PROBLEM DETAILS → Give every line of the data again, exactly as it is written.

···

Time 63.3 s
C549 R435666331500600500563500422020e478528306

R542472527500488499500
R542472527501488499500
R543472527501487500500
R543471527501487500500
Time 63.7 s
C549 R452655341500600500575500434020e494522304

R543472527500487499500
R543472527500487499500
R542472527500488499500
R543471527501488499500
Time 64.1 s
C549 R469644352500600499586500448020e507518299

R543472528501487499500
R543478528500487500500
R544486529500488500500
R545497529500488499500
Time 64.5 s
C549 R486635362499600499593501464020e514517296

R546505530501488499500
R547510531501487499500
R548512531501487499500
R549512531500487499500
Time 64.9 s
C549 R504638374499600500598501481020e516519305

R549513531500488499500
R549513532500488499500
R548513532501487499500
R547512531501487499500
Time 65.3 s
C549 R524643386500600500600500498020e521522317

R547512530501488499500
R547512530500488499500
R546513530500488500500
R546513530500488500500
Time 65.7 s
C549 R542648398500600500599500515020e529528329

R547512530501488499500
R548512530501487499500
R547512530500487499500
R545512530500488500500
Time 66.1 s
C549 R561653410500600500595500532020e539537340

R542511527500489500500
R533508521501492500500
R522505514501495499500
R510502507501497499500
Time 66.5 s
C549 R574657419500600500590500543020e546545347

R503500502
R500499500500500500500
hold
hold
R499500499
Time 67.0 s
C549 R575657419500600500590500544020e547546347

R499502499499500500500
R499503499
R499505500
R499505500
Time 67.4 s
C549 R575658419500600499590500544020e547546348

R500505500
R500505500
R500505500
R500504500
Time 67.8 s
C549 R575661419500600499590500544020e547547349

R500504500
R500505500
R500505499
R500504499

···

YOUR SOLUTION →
Time 63.3 s
C549 R435666331500600500563500422020e478528306

R542472527500488499500
R542472527501488499500
R543472527501487500500
R543471527501487500500
Time 63.7 s
C549 R452655341500600500575500434020e494522304

R543472527500487499500
R543472527500487499500
R542472527500488499500
R543471527501488499500
Time 64.1 s
C549 R469644352500600499586500448020e507518299

R543472528501487499500
R543478528500487500500
R544486529500488500500
R545497529500488499500
Time 64.5 s
C549 R486635362499600499593501464020e514517296

R546505530501488499500
R547510531501487499500
R548512531501487499500
R549512531500487499500
Time 64.9 s
C549 R504638374499600500598501481020e516519305

R549513531500488499500
R549513532500488499500
R548513532501487499500
R547512531501487499500
Time 65.3 s
C549 R524643386500600500600500498020e521522317

R547512530501488499500
R547512530500488499500
R546513530500488500500
R546513530500488500500
Time 65.7 s
C549 R542648398500600500599500515020e529528329

R547512530501488499500
R548512530501487499500
R547512530500487499500
R545512530500488500500
Time 66.1 s
C549 R561653410500600500595500532020e539537340

R542511527500489500500
R533508521501492500500
R522505514501495499500
R510502507501497499500
Time 66.5 s
C549 R574657419500600500590500543020e546545347

R503500502
R500499500500500500500
hold
hold
R499500499
Time 67.0 s
C549 R575657419500600500590500544020e547546347

R499502499499500500500
R499503499
R499505500
R499505500
Time 67.4 s
C549 R575658419500600499590500544020e547546348

R500505500
R500505500
R500505500
R500504500
Time 67.8 s
C549 R575661419500600499590500544020e547547349

R500504500
R500505500
R500505499
R500504499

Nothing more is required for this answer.